Ctrl + click to play
A browser-based 3D flight simulator built with Three.js. Fly over a procedurally generated landscape with mountains, plains, beaches, and snow-capped peaks — all rendered in real time with no build step required.
- Arcade flight model — throttle up, pitch, roll, and bank through coordinated turns
- Procedural terrain — multi-octave fractal Brownian motion (fBm) noise generates a unique landscape every time
- Random mountains — a dedicated algorithm scatters mountains across ~10% of the terrain surface using smooth radial bumps
- Height-based vertex colouring — water, sand, grass, rock, and snow rendered purely through vertex colours, no textures needed
- Atmospheric fog — exponential fog fades the world to sky blue in the distance, hiding terrain edges and giving the illusion of an infinite world
- HUD — live readout of airspeed (knots), altitude (ft), and throttle (%)
- Zero build step — runs directly in the browser via ES modules and an import map
A modern browser with ES module support (Chrome, Firefox, Edge, Safari). No Node.js, no bundler, no install needed — Three.js is loaded from a CDN.
Because ES modules require a server context, open the project with any static file server. The simplest options:
# Python
python -m http.server 8080
# Node (npx, no install)
npx serve .
# VS Code
# Install the "Live Server" extension and click "Go Live"Then open http://localhost:8080 in your browser.
| Key | Action |
|---|---|
W / ↑ |
Pitch up (nose up) |
S / ↓ |
Pitch down (nose down) |
A / ← |
Roll left |
D / → |
Roll right |
Shift |
Throttle up |
Ctrl |
Throttle down |
R |
Reset aircraft to starting position |
Tip: The aircraft is always subject to gravity. Apply throttle and pitch up gently to climb and maintain altitude.
pilot-matter/
├── index.html # Entry point — HUD markup, import map, styles
└── js/
├── main.js # Scene setup, render loop
├── aircraft.js # Arcade flight physics and 3D model
├── terrain.js # Procedural fBm terrain with vertex colours
├── mountains.js # Random mountain placement algorithm (~10% coverage)
├── camera.js # Fixed chase camera
├── sky.js # Lighting and atmospheric fog
└── hud.js # On-screen instrument display
The terrain is a 16000 × 16000 unit PlaneGeometry (200 × 200 segments) whose vertices are displaced vertically by a fractal Brownian motion function — seven octaves of smooth value noise layered together.
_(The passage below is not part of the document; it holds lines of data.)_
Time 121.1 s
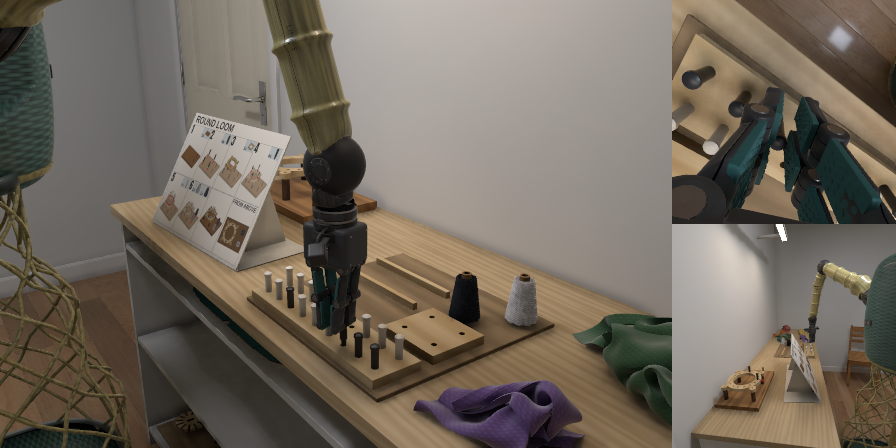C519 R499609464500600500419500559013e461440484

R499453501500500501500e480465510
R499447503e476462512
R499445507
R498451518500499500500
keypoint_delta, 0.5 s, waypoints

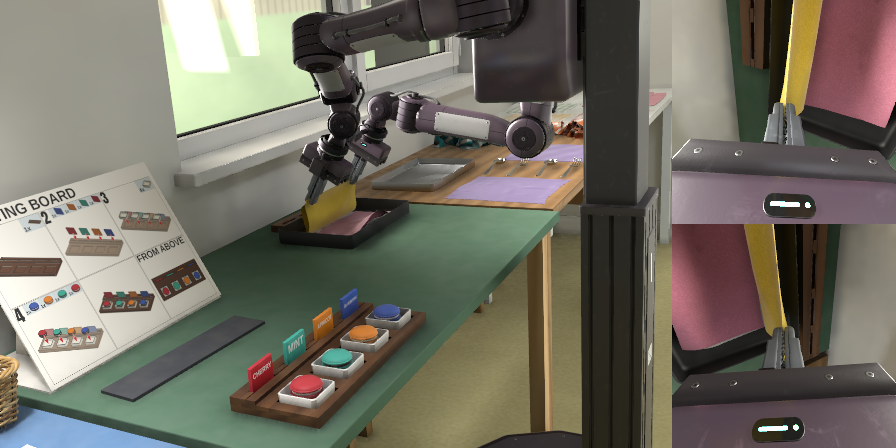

Low-frequency octaves define broad valleys and mountain ranges; high-frequency octaves add fine surface detail.
A remapping curve flattens values below a threshold into wide plains and water, then exaggerates values above the threshold into steep peaks.
mountains.js runs a second pass after the base terrain is built. It calculates how many mountains are needed for ~10% area coverage:
count = (terrainArea × 0.10) / (π × avgRadius²) ≈ 14–15 mountains
Each mountain is a smoothstep radial bump added on top of the base terrain height. Vertex colours and the collision height cache are updated in the same pass, so the aircraft correctly collides with mountain peaks.
| Library | Version | Purpose |
|---|---|---|
| Three.js | 0.160.0 | 3D rendering |
No frameworks, no bundler, no dependencies beyond Three.js.